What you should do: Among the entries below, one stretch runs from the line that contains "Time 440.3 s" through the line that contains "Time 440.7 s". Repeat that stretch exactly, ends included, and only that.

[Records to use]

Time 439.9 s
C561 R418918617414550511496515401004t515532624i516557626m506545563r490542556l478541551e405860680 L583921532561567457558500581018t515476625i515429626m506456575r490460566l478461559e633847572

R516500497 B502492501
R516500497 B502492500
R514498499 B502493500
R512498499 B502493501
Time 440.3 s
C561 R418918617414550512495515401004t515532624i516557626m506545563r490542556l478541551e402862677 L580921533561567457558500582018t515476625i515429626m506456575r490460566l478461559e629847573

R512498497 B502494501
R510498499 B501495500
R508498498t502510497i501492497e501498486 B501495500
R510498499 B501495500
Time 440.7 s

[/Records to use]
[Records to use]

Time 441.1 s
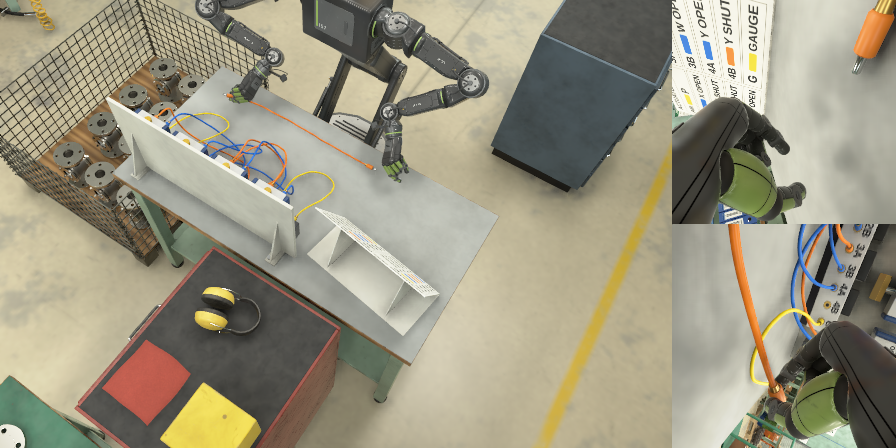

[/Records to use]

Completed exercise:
Time 440.3 s
C561 R418918617414550512495515401004t515532624i516557626m506545563r490542556l478541551e402862677 L580921533561567457558500582018t515476625i515429626m506456575r490460566l478461559e629847573

R512498497 B502494501
R510498499 B501495500
R508498498t502510497i501492497e501498486 B501495500
R510498499 B501495500
Time 440.7 s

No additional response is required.